Kudos to you for your tenacity! However, I don't think this is the end of it.
I did a little research on strcmp's answer. 2.6.9 was released in 2004 and is standard with RHEL 4, which shipped with glibc 2.3.4. Pentium 3's were old in 2004. RHEL 5 ships with kernel 2.6.18 and glibc 2.5.12.
So I did some benchmarks.
I followed strcmp's suggestion and used a "falling timer" method, where the loop starts and ends after the time() call notes a change in seconds. There's a 10 to 100 ms variance on either side of the fall, so I took an average of several runs. Then I divide the ops/s number by the CPU speed (cycles/s) to get "tics per op".

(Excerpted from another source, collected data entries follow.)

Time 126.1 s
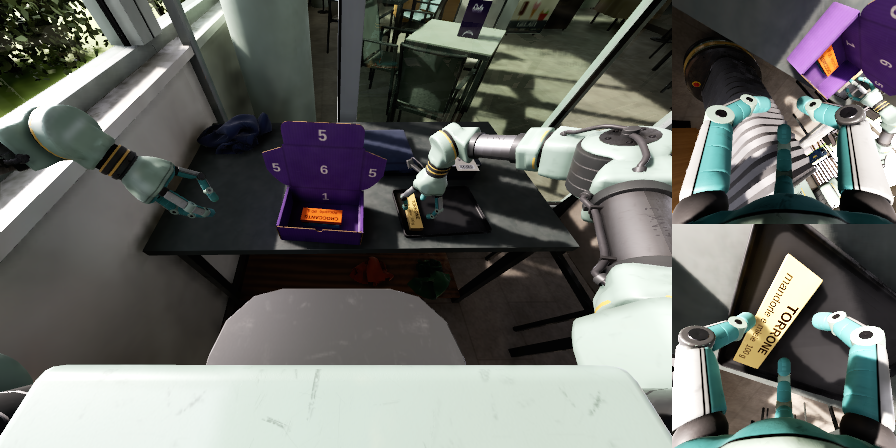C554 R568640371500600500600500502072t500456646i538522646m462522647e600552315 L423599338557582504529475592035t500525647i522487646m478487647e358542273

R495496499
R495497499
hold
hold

- 2.6.18 / P3 / 800 MHz: 548300/s (average, 19 runs) = 1459 tics/op
- 2.6.18 / AMD Opteron 285 / 2.6 GHz: 1689138 (avg 6 runs) = 1539 tics/op
- 2.6.18 / AMD Opteron 270 / 1.0 GHz: 974228 (avg 7 runs) = 1026 tics/op
- 2.6.9 / Xeon / 3.6 GHz: 917196 (avg, 4 runs) = 3925 tics/op
- 2.6.9 / P3 / 1.25 GHz : 733927 (avg, 5 runs) = 1703 tics/op
- 2.6.9 / Xeon / 2.3 GHz: 1127894 (avg, 10 runs) = 2608 tics/op
For tics/op, smaller is better. So the 2.6.18 kernel is indeed faster than the 2.6.9 kernels. The Xeon is MUCH
slower. Presumably the kernels were compiled by a lowest common denominator. No Optimization flags were enabled, but there was a difference in compilers: the 2.6.9 hosts used gcc 3.4.6, while the newer ones were with gcc 4.1.1. Also, it should be noted that we don't have an AMD running 2.6.9 nor a Xeon running 2.6.18.

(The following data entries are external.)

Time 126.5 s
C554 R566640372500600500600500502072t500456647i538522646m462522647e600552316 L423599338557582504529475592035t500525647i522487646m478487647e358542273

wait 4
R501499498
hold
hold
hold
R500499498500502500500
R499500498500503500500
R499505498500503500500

It very may well be that the problem is that these kernels were not compiled optimally for the various architectures. Why the Xeons are so much slower is quite surprising, given their characteristic use as HPC components.
Regardless, none of these results seem to explain the fundamental question: Why is SCO so much faster??